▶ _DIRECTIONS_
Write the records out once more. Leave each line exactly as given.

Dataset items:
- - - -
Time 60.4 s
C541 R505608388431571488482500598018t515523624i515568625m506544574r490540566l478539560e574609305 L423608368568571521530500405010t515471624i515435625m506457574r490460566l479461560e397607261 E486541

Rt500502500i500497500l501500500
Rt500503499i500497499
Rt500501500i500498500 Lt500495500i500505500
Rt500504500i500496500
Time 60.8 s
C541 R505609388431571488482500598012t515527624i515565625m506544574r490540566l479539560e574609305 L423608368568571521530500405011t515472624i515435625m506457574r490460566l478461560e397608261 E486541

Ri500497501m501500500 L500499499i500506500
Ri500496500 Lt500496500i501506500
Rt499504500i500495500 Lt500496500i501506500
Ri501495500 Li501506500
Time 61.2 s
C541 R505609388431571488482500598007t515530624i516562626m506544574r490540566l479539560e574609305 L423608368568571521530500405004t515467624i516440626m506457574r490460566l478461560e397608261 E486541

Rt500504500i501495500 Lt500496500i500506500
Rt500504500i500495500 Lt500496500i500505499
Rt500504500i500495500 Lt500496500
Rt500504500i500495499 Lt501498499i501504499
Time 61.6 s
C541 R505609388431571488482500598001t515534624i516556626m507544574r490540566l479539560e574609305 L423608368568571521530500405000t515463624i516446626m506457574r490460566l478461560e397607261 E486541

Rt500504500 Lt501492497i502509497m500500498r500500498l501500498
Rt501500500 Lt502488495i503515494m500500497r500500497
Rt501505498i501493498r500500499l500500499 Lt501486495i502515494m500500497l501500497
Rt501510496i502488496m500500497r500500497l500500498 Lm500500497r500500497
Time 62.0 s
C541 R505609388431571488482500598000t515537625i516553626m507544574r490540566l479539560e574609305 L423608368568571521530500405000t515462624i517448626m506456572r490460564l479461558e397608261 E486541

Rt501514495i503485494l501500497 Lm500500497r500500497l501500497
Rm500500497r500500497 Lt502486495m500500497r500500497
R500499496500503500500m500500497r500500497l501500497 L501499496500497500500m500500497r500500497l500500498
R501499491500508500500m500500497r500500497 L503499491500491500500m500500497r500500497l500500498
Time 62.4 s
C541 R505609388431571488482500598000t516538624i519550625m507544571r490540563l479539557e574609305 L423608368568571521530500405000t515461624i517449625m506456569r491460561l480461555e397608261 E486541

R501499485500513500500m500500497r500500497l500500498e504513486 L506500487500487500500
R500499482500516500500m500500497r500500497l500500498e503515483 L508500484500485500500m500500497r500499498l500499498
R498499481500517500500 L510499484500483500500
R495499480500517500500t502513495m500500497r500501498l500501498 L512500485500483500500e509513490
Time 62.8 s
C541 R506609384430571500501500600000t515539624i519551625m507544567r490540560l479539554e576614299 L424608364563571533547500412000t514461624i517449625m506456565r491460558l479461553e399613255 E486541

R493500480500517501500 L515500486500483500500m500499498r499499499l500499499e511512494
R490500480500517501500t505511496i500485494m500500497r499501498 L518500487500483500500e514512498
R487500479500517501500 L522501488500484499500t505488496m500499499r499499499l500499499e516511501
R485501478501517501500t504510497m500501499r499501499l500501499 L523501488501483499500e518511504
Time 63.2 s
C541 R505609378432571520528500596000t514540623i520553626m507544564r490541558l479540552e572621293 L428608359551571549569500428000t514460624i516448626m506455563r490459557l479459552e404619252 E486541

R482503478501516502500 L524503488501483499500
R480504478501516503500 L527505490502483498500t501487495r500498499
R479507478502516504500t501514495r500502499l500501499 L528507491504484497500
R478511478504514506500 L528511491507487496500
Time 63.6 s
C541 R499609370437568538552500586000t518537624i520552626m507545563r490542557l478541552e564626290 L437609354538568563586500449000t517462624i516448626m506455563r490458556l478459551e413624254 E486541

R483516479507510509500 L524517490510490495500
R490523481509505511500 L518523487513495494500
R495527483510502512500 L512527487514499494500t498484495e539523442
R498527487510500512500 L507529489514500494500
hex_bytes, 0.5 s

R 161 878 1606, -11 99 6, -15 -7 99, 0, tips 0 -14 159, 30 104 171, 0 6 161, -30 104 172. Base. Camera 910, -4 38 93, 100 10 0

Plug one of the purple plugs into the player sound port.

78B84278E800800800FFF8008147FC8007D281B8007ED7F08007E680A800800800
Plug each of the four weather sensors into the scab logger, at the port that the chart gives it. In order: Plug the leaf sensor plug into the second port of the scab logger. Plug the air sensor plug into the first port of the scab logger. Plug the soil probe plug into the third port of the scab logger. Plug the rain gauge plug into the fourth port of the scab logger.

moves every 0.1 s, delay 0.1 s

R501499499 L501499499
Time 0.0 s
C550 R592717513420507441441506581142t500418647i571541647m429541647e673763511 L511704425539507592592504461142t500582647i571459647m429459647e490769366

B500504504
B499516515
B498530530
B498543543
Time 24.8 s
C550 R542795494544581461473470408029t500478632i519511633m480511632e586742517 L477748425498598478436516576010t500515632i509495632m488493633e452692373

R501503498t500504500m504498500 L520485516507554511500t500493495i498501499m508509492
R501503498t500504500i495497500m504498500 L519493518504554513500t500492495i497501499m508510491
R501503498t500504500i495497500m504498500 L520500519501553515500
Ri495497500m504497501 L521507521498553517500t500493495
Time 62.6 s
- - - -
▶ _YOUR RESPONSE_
Time 60.4 s
C541 R505608388431571488482500598018t515523624i515568625m506544574r490540566l478539560e574609305 L423608368568571521530500405010t515471624i515435625m506457574r490460566l479461560e397607261 E486541

Rt500502500i500497500l501500500
Rt500503499i500497499
Rt500501500i500498500 Lt500495500i500505500
Rt500504500i500496500
Time 60.8 s
C541 R505609388431571488482500598012t515527624i515565625m506544574r490540566l479539560e574609305 L423608368568571521530500405011t515472624i515435625m506457574r490460566l478461560e397608261 E486541

Ri500497501m501500500 L500499499i500506500
Ri500496500 Lt500496500i501506500
Rt499504500i500495500 Lt500496500i501506500
Ri501495500 Li501506500
Time 61.2 s
C541 R505609388431571488482500598007t515530624i516562626m506544574r490540566l479539560e574609305 L423608368568571521530500405004t515467624i516440626m506457574r490460566l478461560e397608261 E486541

Rt500504500i501495500 Lt500496500i500506500
Rt500504500i500495500 Lt500496500i500505499
Rt500504500i500495500 Lt500496500
Rt500504500i500495499 Lt501498499i501504499
Time 61.6 s
C541 R505609388431571488482500598001t515534624i516556626m507544574r490540566l479539560e574609305 L423608368568571521530500405000t515463624i516446626m506457574r490460566l478461560e397607261 E486541

Rt500504500 Lt501492497i502509497m500500498r500500498l501500498
Rt501500500 Lt502488495i503515494m500500497r500500497
Rt501505498i501493498r500500499l500500499 Lt501486495i502515494m500500497l501500497
Rt501510496i502488496m500500497r500500497l500500498 Lm500500497r500500497
Time 62.0 s
C541 R505609388431571488482500598000t515537625i516553626m507544574r490540566l479539560e574609305 L423608368568571521530500405000t515462624i517448626m506456572r490460564l479461558e397608261 E486541

Rt501514495i503485494l501500497 Lm500500497r500500497l501500497
Rm500500497r500500497 Lt502486495m500500497r500500497
R500499496500503500500m500500497r500500497l501500497 L501499496500497500500m500500497r500500497l500500498
R501499491500508500500m500500497r500500497 L503499491500491500500m500500497r500500497l500500498
Time 62.4 s
C541 R505609388431571488482500598000t516538624i519550625m507544571r490540563l479539557e574609305 L423608368568571521530500405000t515461624i517449625m506456569r491460561l480461555e397608261 E486541

R501499485500513500500m500500497r500500497l500500498e504513486 L506500487500487500500
R500499482500516500500m500500497r500500497l500500498e503515483 L508500484500485500500m500500497r500499498l500499498
R498499481500517500500 L510499484500483500500
R495499480500517500500t502513495m500500497r500501498l500501498 L512500485500483500500e509513490
Time 62.8 s
C541 R506609384430571500501500600000t515539624i519551625m507544567r490540560l479539554e576614299 L424608364563571533547500412000t514461624i517449625m506456565r491460558l479461553e399613255 E486541

R493500480500517501500 L515500486500483500500m500499498r499499499l500499499e511512494
R490500480500517501500t505511496i500485494m500500497r499501498 L518500487500483500500e514512498
R487500479500517501500 L522501488500484499500t505488496m500499499r499499499l500499499e516511501
R485501478501517501500t504510497m500501499r499501499l500501499 L523501488501483499500e518511504
Time 63.2 s
C541 R505609378432571520528500596000t514540623i520553626m507544564r490541558l479540552e572621293 L428608359551571549569500428000t514460624i516448626m506455563r490459557l479459552e404619252 E486541

R482503478501516502500 L524503488501483499500
R480504478501516503500 L527505490502483498500t501487495r500498499
R479507478502516504500t501514495r500502499l500501499 L528507491504484497500
R478511478504514506500 L528511491507487496500
Time 63.6 s
C541 R499609370437568538552500586000t518537624i520552626m507545563r490542557l478541552e564626290 L437609354538568563586500449000t517462624i516448626m506455563r490458556l478459551e413624254 E486541

R483516479507510509500 L524517490510490495500
R490523481509505511500 L518523487513495494500
R495527483510502512500 L512527487514499494500t498484495e539523442
R498527487510500512500 L507529489514500494500
hex_bytes, 0.5 s

R 161 878 1606, -11 99 6, -15 -7 99, 0, tips 0 -14 159, 30 104 171, 0 6 161, -30 104 172. Base. Camera 910, -4 38 93, 100 10 0

Plug one of the purple plugs into the player sound port.

78B84278E800800800FFF8008147FC8007D281B8007ED7F08007E680A800800800
Plug each of the four weather sensors into the scab logger, at the port that the chart gives it. In order: Plug the leaf sensor plug into the second port of the scab logger. Plug the air sensor plug into the first port of the scab logger. Plug the soil probe plug into the third port of the scab logger. Plug the rain gauge plug into the fourth port of the scab logger.

moves every 0.1 s, delay 0.1 s

R501499499 L501499499
Time 0.0 s
C550 R592717513420507441441506581142t500418647i571541647m429541647e673763511 L511704425539507592592504461142t500582647i571459647m429459647e490769366

B500504504
B499516515
B498530530
B498543543
Time 24.8 s
C550 R542795494544581461473470408029t500478632i519511633m480511632e586742517 L477748425498598478436516576010t500515632i509495632m488493633e452692373

R501503498t500504500m504498500 L520485516507554511500t500493495i498501499m508509492
R501503498t500504500i495497500m504498500 L519493518504554513500t500492495i497501499m508510491
R501503498t500504500i495497500m504498500 L520500519501553515500
Ri495497500m504497501 L521507521498553517500t500493495
Time 62.6 s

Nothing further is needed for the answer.